Non, aucune garantie n'existe. Un display de 36 boosters offre une probabilité élevée d'y trouver au moins une carte très recherchée, mais des displays entiers sans hit majeur sont régulièrement rapportés. Le hasard ne se compense pas d'un paquet à l'autre.

Ouvrir des boosters coûte-t-il plus cher que d'acheter la carte ?

Presque toujours, oui. Pour une carte dont le taux d'apparition est d'un booster sur cent, l'espérance de dépense dépasse largement le prix de la carte à l'unité sur le marché.

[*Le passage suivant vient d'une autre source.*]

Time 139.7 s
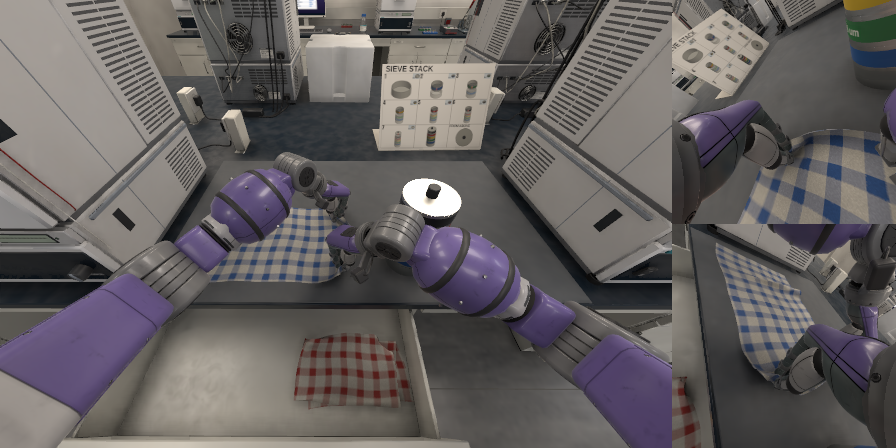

Ouvrir se justifie pour le plaisir et pour la revente de l'ensemble des cartes, rarement pour cibler une carte précise.

Les boosters sont-ils truqués ou « déjà vus » en magasin ?

Le poids des boosters a longtemps permis de deviner leur contenu, mais les emballages modernes intègrent des contre-mesures qui rendent cette technique très peu fiable. En pratique, un booster acheté scellé dans un display fermé n'a pas été trié.

Le taux de pull est-il meilleur sur les boosters japonais ?

Proportionnellement oui, car un booster japonais contient moins de cartes mais concentre davantage les chances d'obtenir une carte de haute rareté. Rapporté au prix payé, l'écart s'atténue nettement une fois les frais d'import pris en compte.